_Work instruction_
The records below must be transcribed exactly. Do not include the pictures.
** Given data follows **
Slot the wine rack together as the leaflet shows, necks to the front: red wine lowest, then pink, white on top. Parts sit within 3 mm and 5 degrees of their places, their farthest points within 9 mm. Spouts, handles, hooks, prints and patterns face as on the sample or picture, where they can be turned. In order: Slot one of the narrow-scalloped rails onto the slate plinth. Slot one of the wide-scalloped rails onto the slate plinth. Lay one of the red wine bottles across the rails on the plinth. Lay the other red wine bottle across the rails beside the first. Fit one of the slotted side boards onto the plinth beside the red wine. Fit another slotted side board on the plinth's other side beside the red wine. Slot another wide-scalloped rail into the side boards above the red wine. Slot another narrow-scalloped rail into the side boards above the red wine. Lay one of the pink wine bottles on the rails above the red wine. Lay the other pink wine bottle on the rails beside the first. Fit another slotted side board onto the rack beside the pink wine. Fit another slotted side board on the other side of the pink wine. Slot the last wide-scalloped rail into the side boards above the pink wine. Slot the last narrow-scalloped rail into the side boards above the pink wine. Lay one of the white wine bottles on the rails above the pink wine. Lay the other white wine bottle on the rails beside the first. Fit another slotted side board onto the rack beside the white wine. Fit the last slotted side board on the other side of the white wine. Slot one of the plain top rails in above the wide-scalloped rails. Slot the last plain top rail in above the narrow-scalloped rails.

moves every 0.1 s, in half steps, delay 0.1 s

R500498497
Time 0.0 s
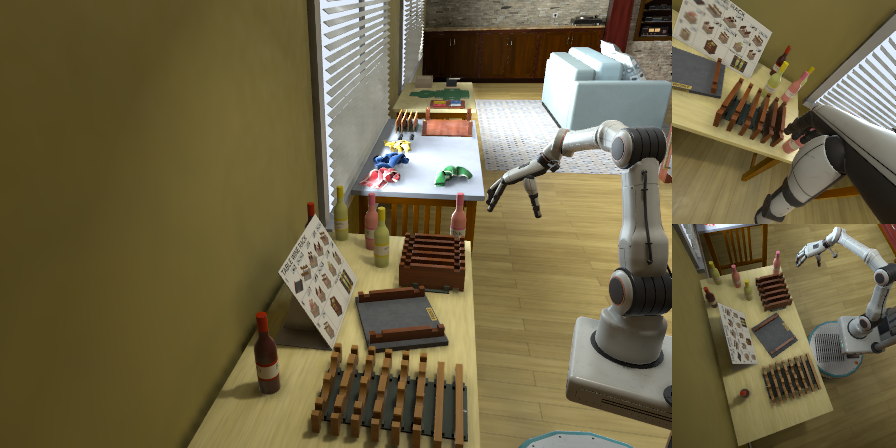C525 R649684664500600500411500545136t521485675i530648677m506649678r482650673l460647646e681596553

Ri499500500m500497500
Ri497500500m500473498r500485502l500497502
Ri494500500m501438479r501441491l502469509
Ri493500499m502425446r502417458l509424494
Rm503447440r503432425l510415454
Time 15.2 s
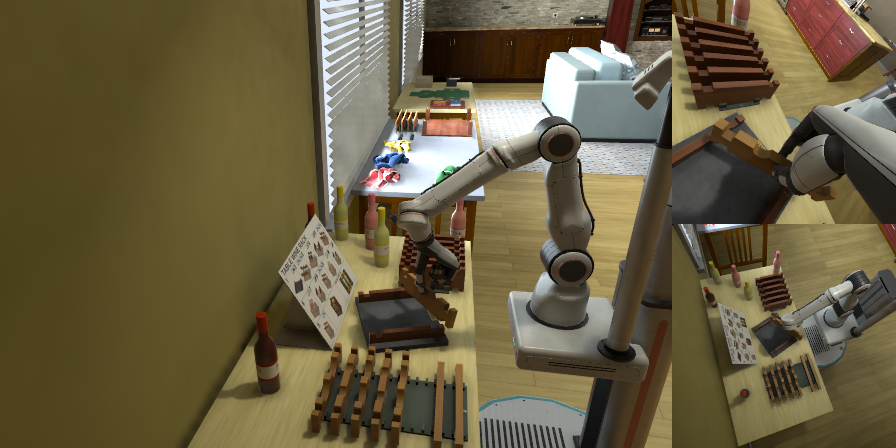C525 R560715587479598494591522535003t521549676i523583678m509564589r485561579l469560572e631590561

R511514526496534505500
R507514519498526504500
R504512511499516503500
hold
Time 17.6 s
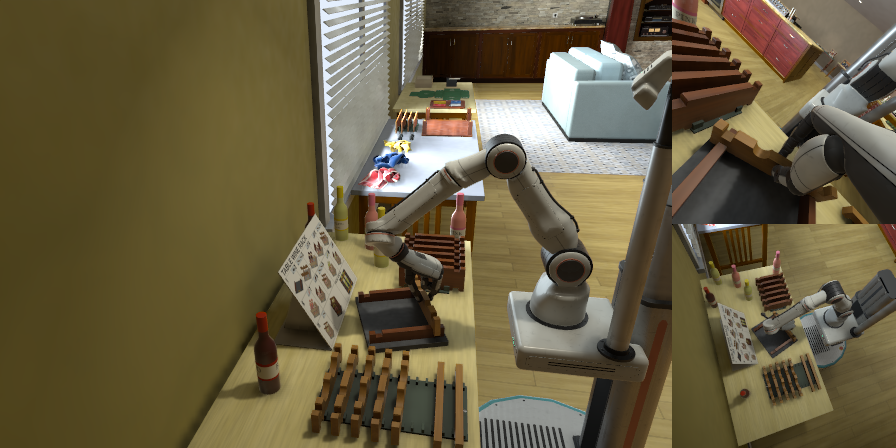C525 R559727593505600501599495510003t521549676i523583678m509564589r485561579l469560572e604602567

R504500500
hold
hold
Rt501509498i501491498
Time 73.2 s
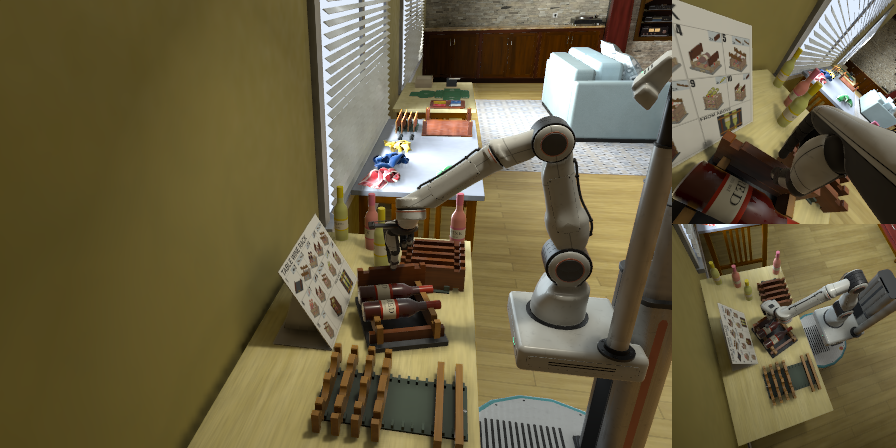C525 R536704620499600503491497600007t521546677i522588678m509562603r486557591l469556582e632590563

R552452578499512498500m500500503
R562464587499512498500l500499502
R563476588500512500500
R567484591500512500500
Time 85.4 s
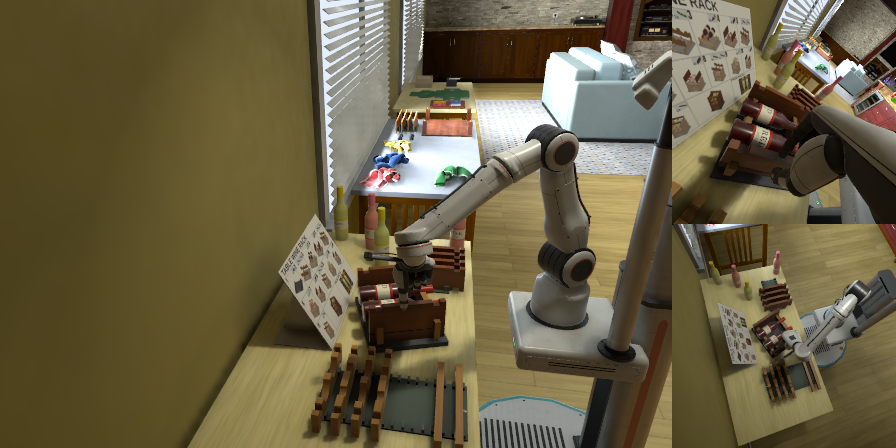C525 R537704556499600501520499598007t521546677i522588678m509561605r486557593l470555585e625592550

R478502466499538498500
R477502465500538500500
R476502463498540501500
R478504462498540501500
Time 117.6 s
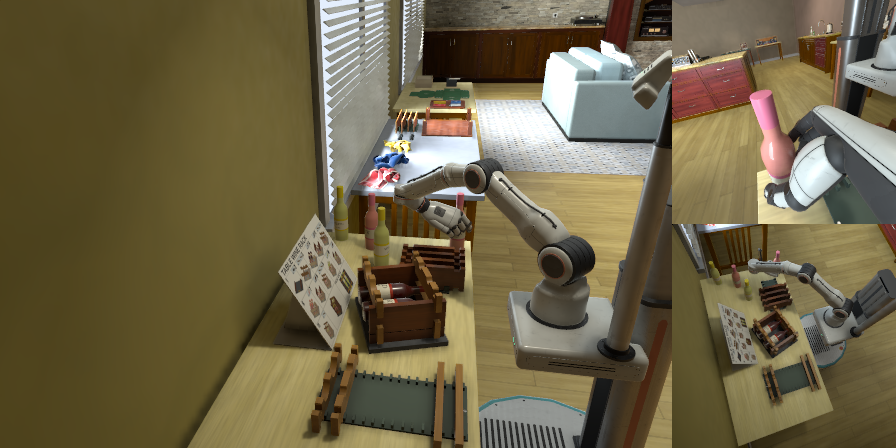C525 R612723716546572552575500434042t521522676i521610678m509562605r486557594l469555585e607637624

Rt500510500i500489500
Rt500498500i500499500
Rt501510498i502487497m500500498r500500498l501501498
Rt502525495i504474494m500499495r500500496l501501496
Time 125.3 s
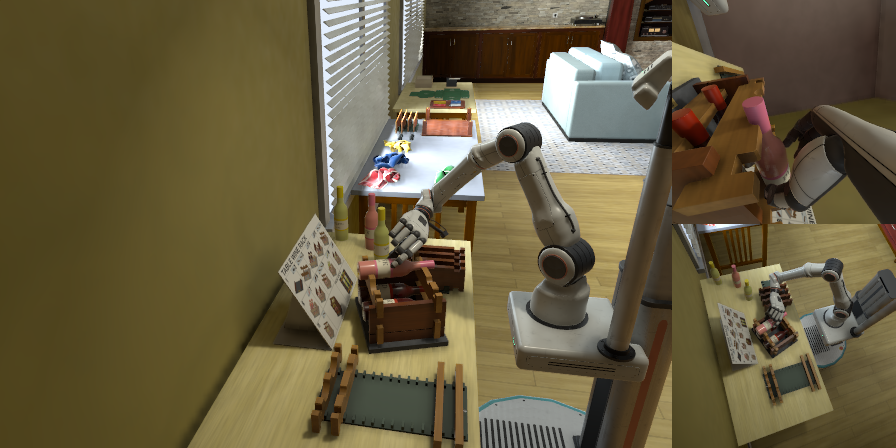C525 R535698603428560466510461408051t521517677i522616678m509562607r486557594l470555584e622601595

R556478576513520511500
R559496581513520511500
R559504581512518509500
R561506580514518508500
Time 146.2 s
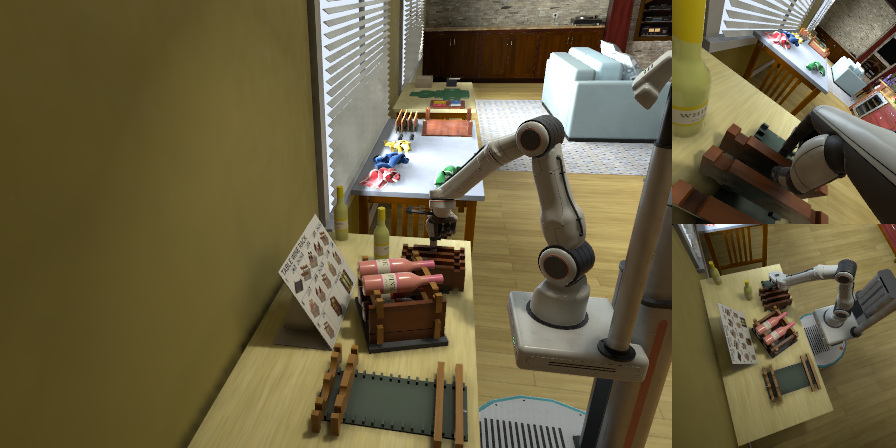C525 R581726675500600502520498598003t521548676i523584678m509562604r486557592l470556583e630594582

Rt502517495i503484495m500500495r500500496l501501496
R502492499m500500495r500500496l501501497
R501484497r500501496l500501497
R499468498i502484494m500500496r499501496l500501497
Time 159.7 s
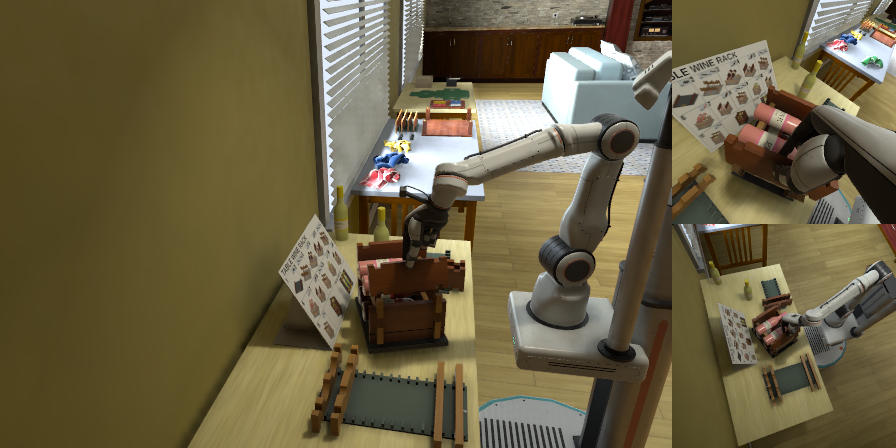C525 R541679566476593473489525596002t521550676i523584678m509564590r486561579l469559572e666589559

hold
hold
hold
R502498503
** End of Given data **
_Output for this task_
Slot the wine rack together as the leaflet shows, necks to the front: red wine lowest, then pink, white on top. Parts sit within 3 mm and 5 degrees of their places, their farthest points within 9 mm. Spouts, handles, hooks, prints and patterns face as on the sample or picture, where they can be turned. In order: Slot one of the narrow-scalloped rails onto the slate plinth. Slot one of the wide-scalloped rails onto the slate plinth. Lay one of the red wine bottles across the rails on the plinth. Lay the other red wine bottle across the rails beside the first. Fit one of the slotted side boards onto the plinth beside the red wine. Fit another slotted side board on the plinth's other side beside the red wine. Slot another wide-scalloped rail into the side boards above the red wine. Slot another narrow-scalloped rail into the side boards above the red wine. Lay one of the pink wine bottles on the rails above the red wine. Lay the other pink wine bottle on the rails beside the first. Fit another slotted side board onto the rack beside the pink wine. Fit another slotted side board on the other side of the pink wine. Slot the last wide-scalloped rail into the side boards above the pink wine. Slot the last narrow-scalloped rail into the side boards above the pink wine. Lay one of the white wine bottles on the rails above the pink wine. Lay the other white wine bottle on the rails beside the first. Fit another slotted side board onto the rack beside the white wine. Fit the last slotted side board on the other side of the white wine. Slot one of the plain top rails in above the wide-scalloped rails. Slot the last plain top rail in above the narrow-scalloped rails.

moves every 0.1 s, in half steps, delay 0.1 s

R500498497
Time 0.0 s
C525 R649684664500600500411500545136t521485675i530648677m506649678r482650673l460647646e681596553

Ri499500500m500497500
Ri497500500m500473498r500485502l500497502
Ri494500500m501438479r501441491l502469509
Ri493500499m502425446r502417458l509424494
Rm503447440r503432425l510415454
Time 15.2 s
C525 R560715587479598494591522535003t521549676i523583678m509564589r485561579l469560572e631590561

R511514526496534505500
R507514519498526504500
R504512511499516503500
hold
Time 17.6 s
C525 R559727593505600501599495510003t521549676i523583678m509564589r485561579l469560572e604602567

R504500500
hold
hold
Rt501509498i501491498
Time 73.2 s
C525 R536704620499600503491497600007t521546677i522588678m509562603r486557591l469556582e632590563

R552452578499512498500m500500503
R562464587499512498500l500499502
R563476588500512500500
R567484591500512500500
Time 85.4 s
C525 R537704556499600501520499598007t521546677i522588678m509561605r486557593l470555585e625592550

R478502466499538498500
R477502465500538500500
R476502463498540501500
R478504462498540501500
Time 117.6 s
C525 R612723716546572552575500434042t521522676i521610678m509562605r486557594l469555585e607637624

Rt500510500i500489500
Rt500498500i500499500
Rt501510498i502487497m500500498r500500498l501501498
Rt502525495i504474494m500499495r500500496l501501496
Time 125.3 s
C525 R535698603428560466510461408051t521517677i522616678m509562607r486557594l470555584e622601595

R556478576513520511500
R559496581513520511500
R559504581512518509500
R561506580514518508500
Time 146.2 s
C525 R581726675500600502520498598003t521548676i523584678m509562604r486557592l470556583e630594582

Rt502517495i503484495m500500495r500500496l501501496
R502492499m500500495r500500496l501501497
R501484497r500501496l500501497
R499468498i502484494m500500496r499501496l500501497
Time 159.7 s
C525 R541679566476593473489525596002t521550676i523584678m509564590r486561579l469559572e666589559

hold
hold
hold
R502498503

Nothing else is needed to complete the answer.